0:47:18.5 SC: But there's a clever little switch that comes in there, and I will tell you what that switch is. So think about the twin paradox. I hate calling it the twin paradox, 'cause it's not a paradox. It's a thought experiment, the twin thought experiment, and you've probably heard of this before. Two twins, so they're exactly the same age roughly, not exactly, but they're roughly the same age 'cause they're twins, and one of them stays home, doesn't leave the earth, just sits around, lives their life. The other one hops in the space ship and goes out and near the speed of light and then comes back. And the prediction of special relativity, which has been verified in various indirect ways, is that the age of the twin who goes out on the rocket ship and then comes back, will be noticeably less if they went out near the speed of light when they return than the age of the twin who stayed behind. In other words, slightly more carefully, the elapsed time along the path that zooms out close to the speed of light and then zooms back is less than the elapsed time of the person who just stayed behind.

0:48:25.9 SC: Now, this should maybe ring a tiny bit of a bell, because you know that in good old Euclidean geometry, in space, there is a maxim that says the shortest distance path between any two points is a straight line. If you give me any two points in space, I can construct all sorts of curves connecting them, literally an uncountable infinite number of curves connecting them, but there is a unique one that has the shortest distance along it, and it happens to be the one that we call straight.
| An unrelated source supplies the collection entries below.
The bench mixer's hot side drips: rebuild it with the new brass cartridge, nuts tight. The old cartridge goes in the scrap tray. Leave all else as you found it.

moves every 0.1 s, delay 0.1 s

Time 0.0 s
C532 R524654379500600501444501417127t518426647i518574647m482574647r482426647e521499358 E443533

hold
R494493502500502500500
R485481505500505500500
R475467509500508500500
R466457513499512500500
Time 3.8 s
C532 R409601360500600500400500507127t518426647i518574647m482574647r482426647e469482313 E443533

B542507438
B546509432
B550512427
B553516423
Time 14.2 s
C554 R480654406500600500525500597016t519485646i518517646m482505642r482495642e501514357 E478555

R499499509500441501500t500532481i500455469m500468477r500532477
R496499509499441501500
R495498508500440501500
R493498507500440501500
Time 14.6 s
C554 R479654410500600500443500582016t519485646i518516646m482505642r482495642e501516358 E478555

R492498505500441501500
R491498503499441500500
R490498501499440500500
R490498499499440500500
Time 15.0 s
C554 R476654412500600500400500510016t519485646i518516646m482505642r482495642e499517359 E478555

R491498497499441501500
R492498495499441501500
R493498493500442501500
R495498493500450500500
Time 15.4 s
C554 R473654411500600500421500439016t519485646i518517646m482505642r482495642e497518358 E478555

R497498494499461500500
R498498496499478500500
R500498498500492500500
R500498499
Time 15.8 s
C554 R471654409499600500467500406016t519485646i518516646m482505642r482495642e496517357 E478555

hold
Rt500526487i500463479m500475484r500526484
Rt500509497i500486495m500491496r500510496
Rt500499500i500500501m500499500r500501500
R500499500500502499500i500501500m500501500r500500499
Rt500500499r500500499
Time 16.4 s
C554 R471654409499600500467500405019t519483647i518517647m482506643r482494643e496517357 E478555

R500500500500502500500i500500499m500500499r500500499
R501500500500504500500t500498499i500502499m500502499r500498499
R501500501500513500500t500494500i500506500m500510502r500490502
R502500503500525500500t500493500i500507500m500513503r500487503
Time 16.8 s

So when you have two points in Euclidean space, when you say, "The distance between them," you are implicitly meaning the distance along the shortest path, the straight line path, but distances along other paths are uniformly going to exist and be longer. Any non-straight path has a longer than the shortest possible distance. So Minkowski is saying something like that is exactly what's going on in the twin thought experiment, except there is a minus sign that sneaks in.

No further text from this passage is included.